Ms. Tippett: I mean let's clarify what ordinary matter — when we usually say “matter” — non-dark matter is...
Ms. Randall: So it's the stuff that's all around us. It's all matter. It's all part of what we're made of. It’s part of Earth. It's people. It's the galaxy. But there's also dark matter surrounding us, it's just a lot less dense in our vicinity. Nonetheless, there's billions of dark matter particles going through us all the time.
Ms. Tippett: Right now, even.
Ms. Randall: Yep, right now. But we don't see them, and they don't interact with us. We don't feel them. We don't smell them. They don't interact with our senses. People are trying to devise very clever ways to look for very subtle, small effects, but so far as we know, the dark matter is not interacting with us a whole lot. It's interacting via gravity, but gravity is actually a very weak force, at a fundamental level. That's why you need large amounts of dark matter to observe its effects.
Ms. Tippett: And you say that while dark matter is mysterious to us, it's not necessarily such a mysterious thing. I think what you're saying, it's not necessarily such a mysterious thing that it exists.

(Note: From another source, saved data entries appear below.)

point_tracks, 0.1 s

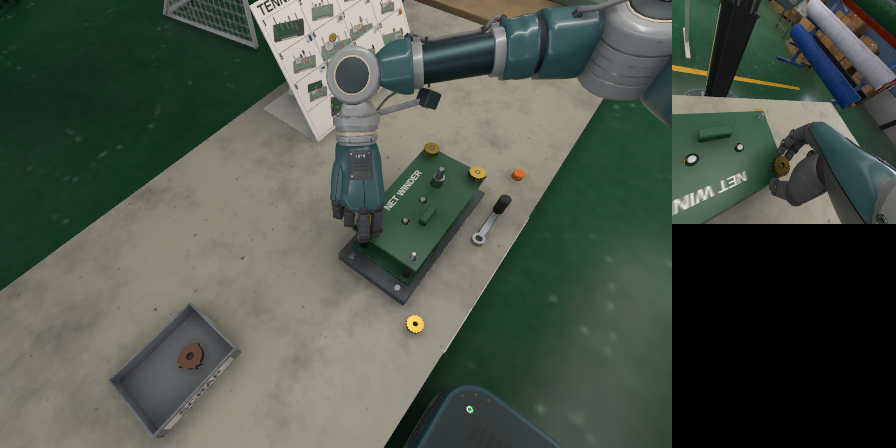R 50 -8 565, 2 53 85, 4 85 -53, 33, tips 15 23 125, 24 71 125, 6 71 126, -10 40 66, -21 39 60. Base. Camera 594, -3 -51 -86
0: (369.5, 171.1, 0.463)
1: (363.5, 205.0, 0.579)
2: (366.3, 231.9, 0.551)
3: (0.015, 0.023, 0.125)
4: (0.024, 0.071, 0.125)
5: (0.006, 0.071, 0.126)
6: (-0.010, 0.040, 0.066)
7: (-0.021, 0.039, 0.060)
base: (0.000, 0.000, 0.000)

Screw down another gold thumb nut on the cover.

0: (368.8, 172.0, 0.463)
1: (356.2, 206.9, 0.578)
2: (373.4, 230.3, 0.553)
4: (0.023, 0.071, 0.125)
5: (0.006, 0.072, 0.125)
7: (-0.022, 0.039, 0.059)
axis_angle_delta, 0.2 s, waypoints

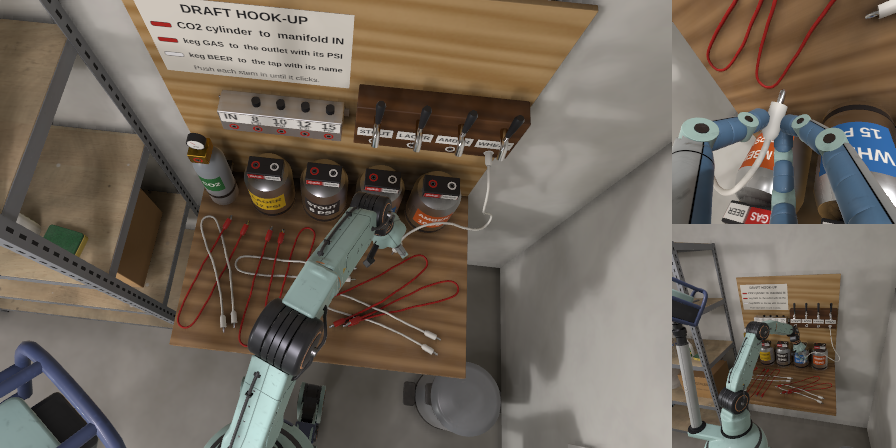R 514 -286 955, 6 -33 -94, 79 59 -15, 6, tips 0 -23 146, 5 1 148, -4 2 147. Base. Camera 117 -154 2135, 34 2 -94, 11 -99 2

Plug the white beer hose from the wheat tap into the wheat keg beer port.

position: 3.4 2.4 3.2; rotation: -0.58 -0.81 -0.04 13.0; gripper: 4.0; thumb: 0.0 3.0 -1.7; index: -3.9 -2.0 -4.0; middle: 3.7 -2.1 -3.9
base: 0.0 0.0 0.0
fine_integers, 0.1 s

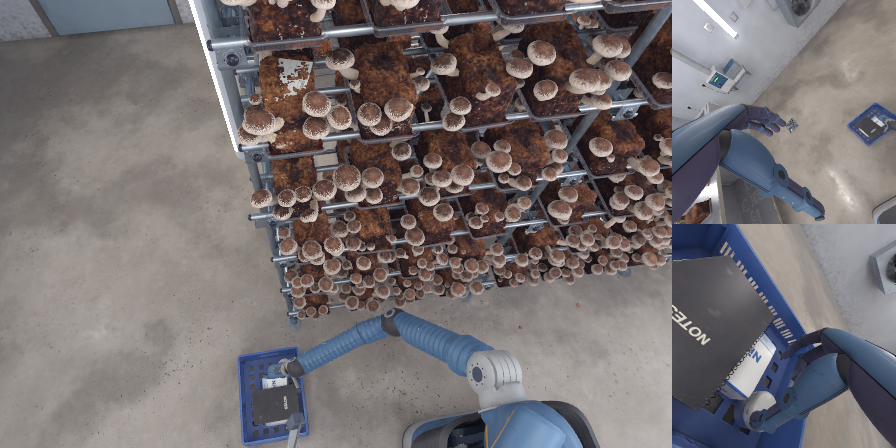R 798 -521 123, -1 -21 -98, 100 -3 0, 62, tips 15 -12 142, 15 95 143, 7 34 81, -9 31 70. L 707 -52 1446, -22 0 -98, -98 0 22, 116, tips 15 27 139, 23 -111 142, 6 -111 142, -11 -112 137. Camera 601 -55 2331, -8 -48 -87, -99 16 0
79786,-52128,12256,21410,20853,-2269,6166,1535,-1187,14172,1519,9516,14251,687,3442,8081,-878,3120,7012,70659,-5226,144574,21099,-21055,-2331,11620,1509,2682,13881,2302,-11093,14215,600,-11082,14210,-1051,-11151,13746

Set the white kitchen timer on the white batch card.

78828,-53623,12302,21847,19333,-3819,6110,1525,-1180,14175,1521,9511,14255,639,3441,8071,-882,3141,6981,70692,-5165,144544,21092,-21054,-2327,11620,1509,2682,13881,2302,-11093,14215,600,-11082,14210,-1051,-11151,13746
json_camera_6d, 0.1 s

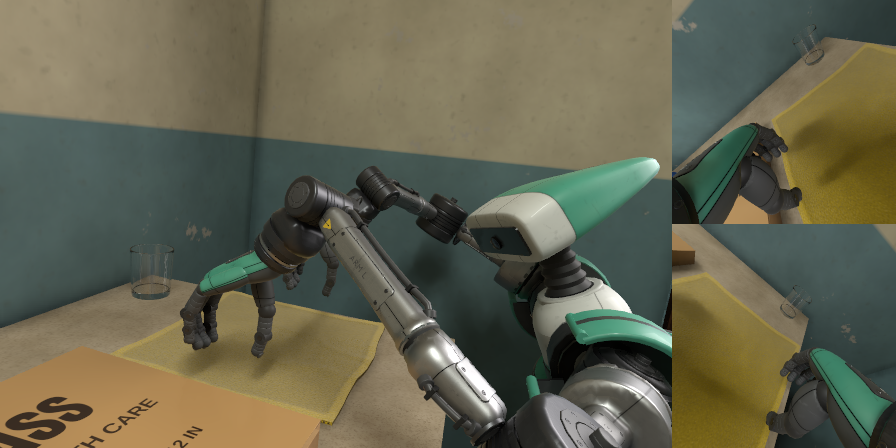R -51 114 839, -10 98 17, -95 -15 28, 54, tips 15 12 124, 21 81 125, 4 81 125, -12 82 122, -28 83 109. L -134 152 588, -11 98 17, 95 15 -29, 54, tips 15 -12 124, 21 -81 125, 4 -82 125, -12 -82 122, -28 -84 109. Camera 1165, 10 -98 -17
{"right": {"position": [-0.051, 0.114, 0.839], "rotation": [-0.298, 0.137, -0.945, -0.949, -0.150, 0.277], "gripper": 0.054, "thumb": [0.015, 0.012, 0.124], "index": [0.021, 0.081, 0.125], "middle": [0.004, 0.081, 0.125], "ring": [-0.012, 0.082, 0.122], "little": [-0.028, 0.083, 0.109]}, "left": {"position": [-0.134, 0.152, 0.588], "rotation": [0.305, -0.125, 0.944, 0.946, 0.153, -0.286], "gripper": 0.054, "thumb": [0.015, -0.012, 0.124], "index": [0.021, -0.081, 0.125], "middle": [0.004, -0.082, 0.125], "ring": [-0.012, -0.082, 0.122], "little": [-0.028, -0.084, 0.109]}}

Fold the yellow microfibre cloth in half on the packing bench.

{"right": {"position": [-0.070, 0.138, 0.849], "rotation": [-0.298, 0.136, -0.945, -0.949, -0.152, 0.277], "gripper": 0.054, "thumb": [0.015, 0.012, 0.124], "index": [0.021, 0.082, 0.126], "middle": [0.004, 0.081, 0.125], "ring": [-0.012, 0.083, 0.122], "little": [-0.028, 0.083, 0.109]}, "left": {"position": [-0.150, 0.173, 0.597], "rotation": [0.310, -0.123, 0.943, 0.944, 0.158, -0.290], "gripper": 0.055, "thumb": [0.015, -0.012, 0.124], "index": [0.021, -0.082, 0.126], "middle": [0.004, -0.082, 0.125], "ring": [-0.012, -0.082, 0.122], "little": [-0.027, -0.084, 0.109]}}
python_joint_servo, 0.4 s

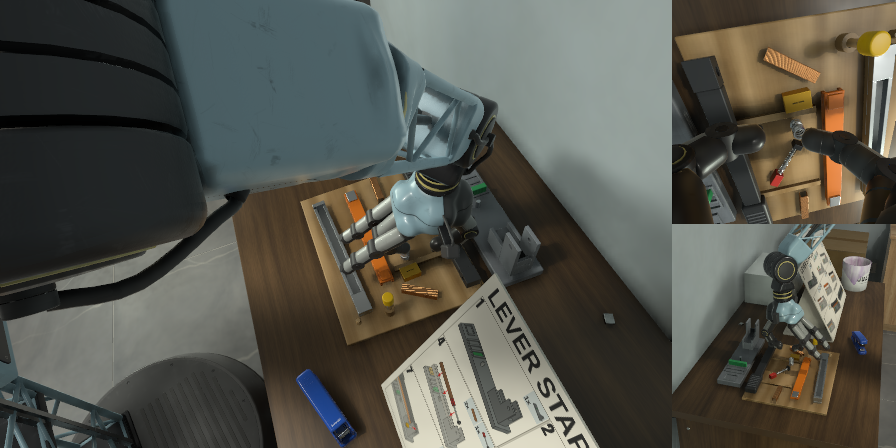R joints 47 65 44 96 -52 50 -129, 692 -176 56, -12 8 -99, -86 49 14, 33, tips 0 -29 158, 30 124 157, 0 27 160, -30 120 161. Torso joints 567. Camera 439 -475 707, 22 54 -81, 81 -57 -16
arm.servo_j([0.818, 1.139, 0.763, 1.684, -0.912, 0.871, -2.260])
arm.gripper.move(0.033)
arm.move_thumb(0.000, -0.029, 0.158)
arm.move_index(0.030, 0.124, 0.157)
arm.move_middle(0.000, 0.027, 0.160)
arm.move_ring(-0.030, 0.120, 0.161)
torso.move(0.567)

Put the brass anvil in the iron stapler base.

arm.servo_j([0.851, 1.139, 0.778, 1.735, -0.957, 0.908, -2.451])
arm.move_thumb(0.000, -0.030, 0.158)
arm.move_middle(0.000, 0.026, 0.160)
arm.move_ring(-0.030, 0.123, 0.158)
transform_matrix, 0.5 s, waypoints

Ms. Randall: Well, I don't think so. I think it's rather egocentric to think all matter should be just like the matter that we're made up of and that looks just like our matter. I find it in some sense remarkable that the matter we know about is as significant a fraction as it seems to be. About five percent of the energy in the universe is ordinary matter, whereas 25 percent is dark matter. I find that remarkable. I mean why isn't it a tiny, tiny fraction? And the fact that we don't see it — I mean why should everything interact with light? The fact that we interact with light — it’s the kind of mistake people make all the time. We think we overcame that with the Copernican revolution, we have a more open perspective. But we still have to get it knocked into our heads every time, that things are not just the way we see them in our daily lives.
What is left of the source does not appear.